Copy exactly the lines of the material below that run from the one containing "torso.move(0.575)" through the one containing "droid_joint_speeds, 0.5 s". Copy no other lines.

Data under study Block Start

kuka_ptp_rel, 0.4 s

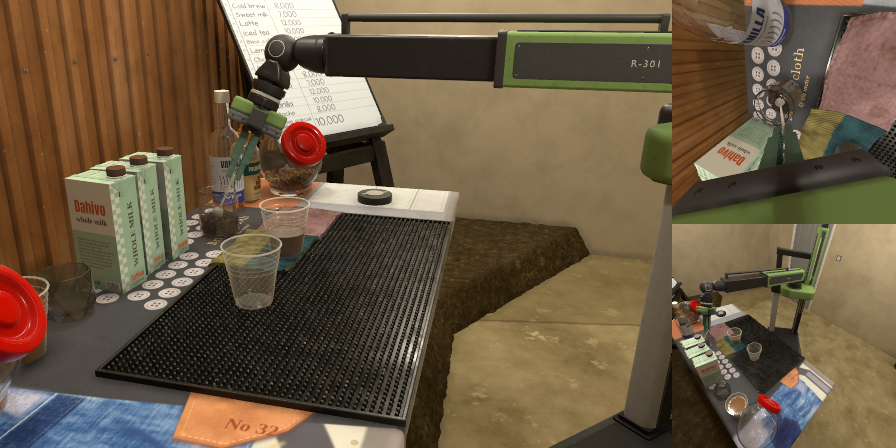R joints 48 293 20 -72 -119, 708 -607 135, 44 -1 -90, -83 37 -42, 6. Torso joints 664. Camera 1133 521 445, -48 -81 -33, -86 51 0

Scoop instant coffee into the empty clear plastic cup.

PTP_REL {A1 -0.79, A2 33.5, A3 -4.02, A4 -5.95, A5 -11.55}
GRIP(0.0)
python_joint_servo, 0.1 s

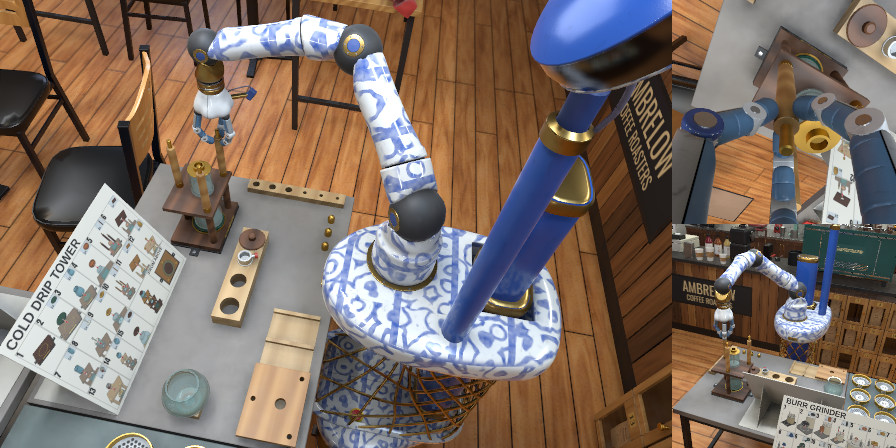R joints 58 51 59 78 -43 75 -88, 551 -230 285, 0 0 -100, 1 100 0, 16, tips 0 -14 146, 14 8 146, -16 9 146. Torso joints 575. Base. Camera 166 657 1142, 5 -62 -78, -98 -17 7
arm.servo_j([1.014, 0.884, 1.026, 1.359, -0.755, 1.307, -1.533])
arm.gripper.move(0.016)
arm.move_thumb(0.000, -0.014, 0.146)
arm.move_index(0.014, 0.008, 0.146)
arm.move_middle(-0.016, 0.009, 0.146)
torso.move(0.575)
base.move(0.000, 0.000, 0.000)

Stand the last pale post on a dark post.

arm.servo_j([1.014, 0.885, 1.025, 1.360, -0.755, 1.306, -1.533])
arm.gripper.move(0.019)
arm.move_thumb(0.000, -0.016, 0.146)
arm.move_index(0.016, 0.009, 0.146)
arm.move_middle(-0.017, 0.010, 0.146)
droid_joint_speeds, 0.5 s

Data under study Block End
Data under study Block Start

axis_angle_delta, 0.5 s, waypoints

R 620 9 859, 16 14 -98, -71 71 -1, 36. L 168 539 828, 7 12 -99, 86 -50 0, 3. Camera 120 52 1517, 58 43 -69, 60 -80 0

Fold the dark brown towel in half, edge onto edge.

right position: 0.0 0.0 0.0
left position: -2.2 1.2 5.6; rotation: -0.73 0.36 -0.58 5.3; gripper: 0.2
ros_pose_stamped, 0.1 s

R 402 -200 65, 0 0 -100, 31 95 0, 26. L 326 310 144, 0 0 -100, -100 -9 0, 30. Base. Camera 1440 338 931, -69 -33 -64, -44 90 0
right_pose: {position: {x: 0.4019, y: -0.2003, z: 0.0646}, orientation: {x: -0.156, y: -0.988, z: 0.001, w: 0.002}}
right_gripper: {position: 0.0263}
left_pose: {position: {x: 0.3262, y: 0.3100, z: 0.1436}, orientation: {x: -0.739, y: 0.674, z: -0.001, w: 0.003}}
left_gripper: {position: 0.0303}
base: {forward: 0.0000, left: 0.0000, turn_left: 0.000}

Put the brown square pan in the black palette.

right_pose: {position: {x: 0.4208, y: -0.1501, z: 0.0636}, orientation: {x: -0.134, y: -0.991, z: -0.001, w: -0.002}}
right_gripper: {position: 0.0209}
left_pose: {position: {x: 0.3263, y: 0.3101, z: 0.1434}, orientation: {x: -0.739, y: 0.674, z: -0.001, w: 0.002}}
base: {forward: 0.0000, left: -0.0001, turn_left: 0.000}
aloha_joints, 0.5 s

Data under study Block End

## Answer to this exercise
torso.move(0.575)
base.move(0.000, 0.000, 0.000)

Stand the last pale post on a dark post.

arm.servo_j([1.014, 0.885, 1.025, 1.360, -0.755, 1.306, -1.533])
arm.gripper.move(0.019)
arm.move_thumb(0.000, -0.016, 0.146)
arm.move_index(0.016, 0.009, 0.146)
arm.move_middle(-0.017, 0.010, 0.146)
droid_joint_speeds, 0.5 s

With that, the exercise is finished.